Fig. 2a and b respectively show the directly measured reflectance and transmittance, as well as the corresponding numerical curves provided by the NEA simulation for the first case study. The reflectances, R_p and R_s curves, were measured and calculated by considering an incident angle of θ_i = 50°, while the transmittance was measured and simulated at normal incidence. The minimum value at about 350 nm in the reflectance curves (and the related maximum in the transmittance ones) is referred to as the Ferrell–Berreman mode for a silver nanometric layer.⁴⁰ The difference of about 20% between the amplitude of the experimental and simulated curves is due to the presence of the glass substrate in the real sample, that is partially considered in the simulated case. Indeed, in order to optimize the computational time, the size of the glass in the simulation was decreased to 1200 nm instead of the real 1.1 mm. The results are different only in absolute values but not in the general trends of the curves. Apart from that, the agreement between measurements and simulations is quite satisfactory. Fig. 2c and d show the Ψ and Δ behaviors, respectively.

Fig. 2 Reflectances (R_p, and R_s, red and black lines with symbols) and transmittance (T, blue lines with squares) measured (a) and calculated using the NEA model (b) for a single Ag layer on a glass substrate. Comparison between Ψ and Δ for the experimental (colored triangles and squares) and numerical (black lines) cases respectively, for the same samples (c and d).

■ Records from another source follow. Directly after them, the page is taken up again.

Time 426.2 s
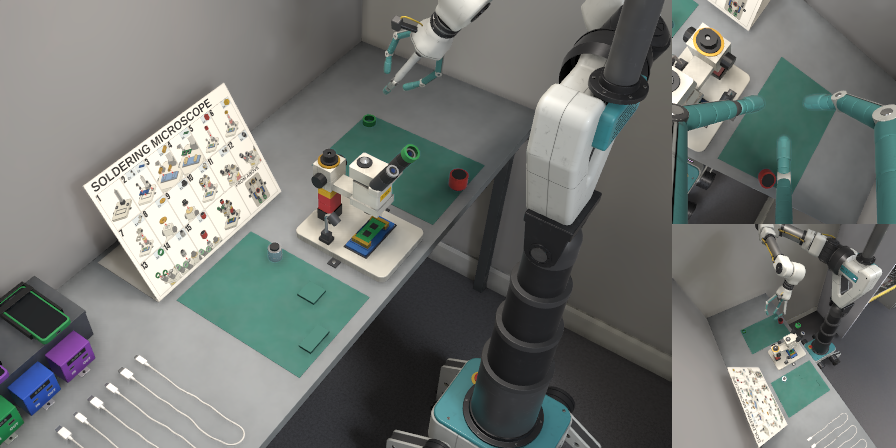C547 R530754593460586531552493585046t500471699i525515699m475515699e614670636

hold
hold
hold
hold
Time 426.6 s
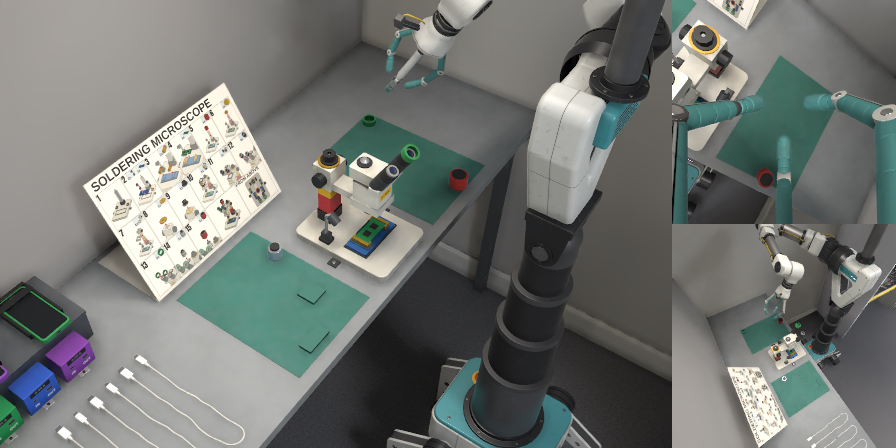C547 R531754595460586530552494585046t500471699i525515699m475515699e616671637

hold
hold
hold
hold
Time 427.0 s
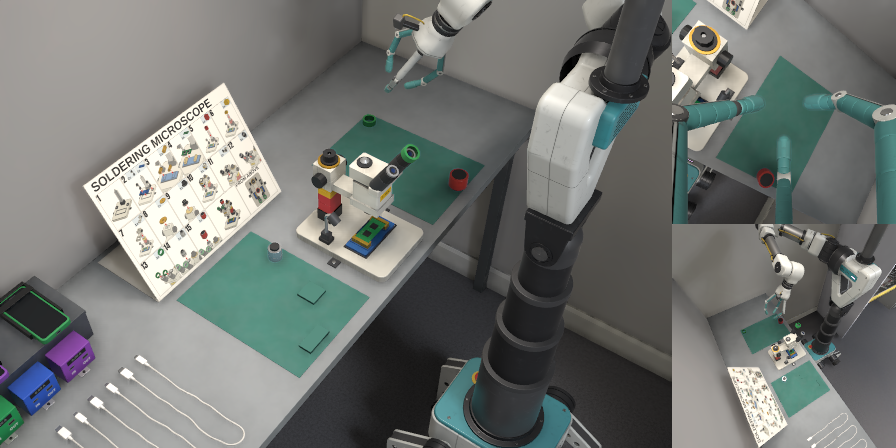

The second test of our NEA model was conducted on a hyperbolic metamaterial (HMM) that, by alternating lossy metal layers with dielectric ones, acquires particular optical features. Thickness and composition of the nanolayers can be opportunely designed in order to exploit unusual optical properties in a desired spectral range. In fact, the particular design and choice of sizes and constitutive materials leads to the epsilon-near-zero-and-pole (ε_NZP) HMM,^41–43 allowing extraordinary light confinement properties. The proposed HMM system is sketched in the inset of Fig. 3b and is composed of five Ag/ITO bilayers, characterized by a fill fraction of 50%. Fig. 3a and b show, respectively, the experimental and numerical reflectances (R_p, and R_s) and the transmittance (T) calculated by the NEA model together with the comparison between experimental and numerical Ψ and Δ for the same sample (Fig. 3c and d). Also in this case, all measured quantities show impressive agreement with their numerical counterparts. Fig. 3e and f show the electric field maps respectively for an s-pol and a p-pol wave at λ = 390 nm, where it is clearly evident that the p-pol wave is able to penetrate more efficiently through the HMM structure than in the s-pol case, where the wave is transmitted by the medium in accordance with the metamaterial prediction.^44–47

Fig. 3 Reflectances (R_p, and R_s, red and black lines with symbols) and transmittance (T, blue lines with squares) measured (a) and calculated using the NEA model (b) for the five bilayers Ag/ITO HMM, as sketched in the inset. Comparison between experimental (colored lines with symbols) and numerical systems (solid lines) Ψ (c) and Δ (d), for the same sample. (e and f) Electric field maps distribution for TE (s-pol) and TM (p-pol) waves respectively, extracted for an impinging wavelength of 390 nm.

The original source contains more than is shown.